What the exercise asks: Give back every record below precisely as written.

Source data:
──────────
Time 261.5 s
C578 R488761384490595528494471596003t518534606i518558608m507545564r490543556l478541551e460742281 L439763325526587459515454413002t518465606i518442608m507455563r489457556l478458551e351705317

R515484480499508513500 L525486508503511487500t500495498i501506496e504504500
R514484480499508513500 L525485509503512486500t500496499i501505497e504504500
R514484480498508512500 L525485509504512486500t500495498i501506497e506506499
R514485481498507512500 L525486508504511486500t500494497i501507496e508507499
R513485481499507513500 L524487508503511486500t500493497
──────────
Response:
Time 261.5 s
C578 R488761384490595528494471596003t518534606i518558608m507545564r490543556l478541551e460742281 L439763325526587459515454413002t518465606i518442608m507455563r489457556l478458551e351705317

R515484480499508513500 L525486508503511487500t500495498i501506496e504504500
R514484480499508513500 L525485509503512486500t500496499i501505497e504504500
R514484480498508512500 L525485509504512486500t500495498i501506497e506506499
R514485481498507512500 L525486508504511486500t500494497i501507496e508507499
R513485481499507513500 L524487508503511486500t500493497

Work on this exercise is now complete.